ErdosCalculator e = new ErdosCalculator();
System.out.print("Loading papers and building graph...");
e.loadPapers("dblp-partial.txt");
System.out.println("done.");

System.out.print("Calculating the shortest path to Paul Erdös...");
e.preBuildShortestPath("Paul Erdös");
System.out.println("done.");

String[] people = { "Ryan Riley", "John Mackey" };
for (String person : people) {
    Publication[] pubs = e.getShortestPathFrom(person);
    System.out.println("Shortest Path from " + person);
    for (Publication p : pubs) {
        System.out.println(p);
 }
    System.out.println();
}
public void loadPapers(String filename)

Load the research papers from the specified file. This should load the papers and use them to build a graph.


public void preBuildShortestPath(String author)

Use Dijkstra’s shortest path algorithm to calculate the shortest path between the specified author and every other author in the graph.


public Publication[] getShortestPathFrom(String author)

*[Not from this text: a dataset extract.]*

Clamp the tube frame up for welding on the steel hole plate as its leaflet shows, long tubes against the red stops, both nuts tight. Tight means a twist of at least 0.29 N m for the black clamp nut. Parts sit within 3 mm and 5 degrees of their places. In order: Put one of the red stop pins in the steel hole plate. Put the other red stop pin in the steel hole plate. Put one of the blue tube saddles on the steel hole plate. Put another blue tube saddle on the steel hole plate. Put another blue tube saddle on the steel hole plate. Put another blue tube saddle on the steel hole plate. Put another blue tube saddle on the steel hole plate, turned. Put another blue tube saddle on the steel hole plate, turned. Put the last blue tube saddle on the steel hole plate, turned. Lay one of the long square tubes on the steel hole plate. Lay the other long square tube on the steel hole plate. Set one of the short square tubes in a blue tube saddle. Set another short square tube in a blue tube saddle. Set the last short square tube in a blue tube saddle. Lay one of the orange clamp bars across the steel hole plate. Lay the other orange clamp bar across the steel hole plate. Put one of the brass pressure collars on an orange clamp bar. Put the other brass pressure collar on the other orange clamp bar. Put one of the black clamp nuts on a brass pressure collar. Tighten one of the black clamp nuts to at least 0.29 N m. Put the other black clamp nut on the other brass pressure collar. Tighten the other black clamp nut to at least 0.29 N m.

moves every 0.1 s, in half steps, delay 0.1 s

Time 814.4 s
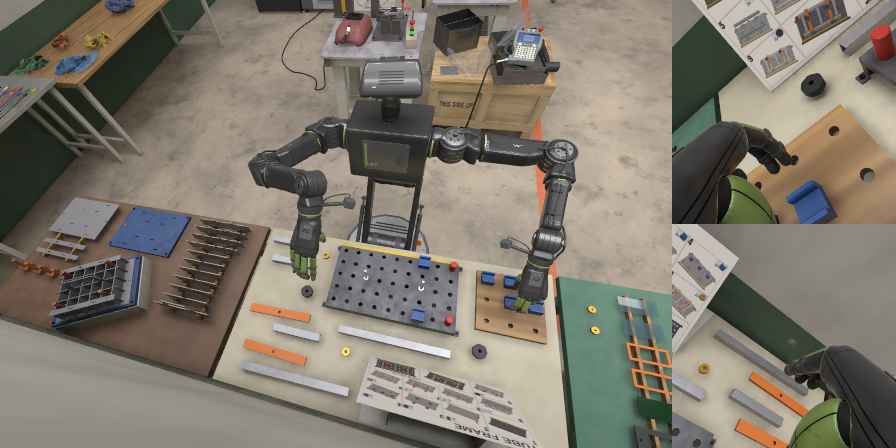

Return the shortest path (an array of publications) from a specified author to whichever author preBuidlShortestPath was called on previously.


2.3. Other Classes

You will almost certainly need to write other classes to help you complete this project. Here are some recommendations.

Node

The will represent a node in the graph. Each node represents one author. Each author should have only one node in the graph.

Edge

An edge between two nodes. This will represent a paper. Each paper could be represented by multiple edges in the graph.

Graph

Most of the hard work in this project could be contained here. You will likely need methods for the following operations:

2.4. The File Format

A sample file of publications is provided. You should be able to figure out its format by looking at it.

3. Implementing Dijkstra’s Shortest Path Algorithm

In this section, we will provide tips for how to implement Dijkstra’s shortest path algorithm in Java. To follow this, you need to make sure you understand and can work the algorithm on paper. If you can’t do that, then there is no hope of understanding how to implement it.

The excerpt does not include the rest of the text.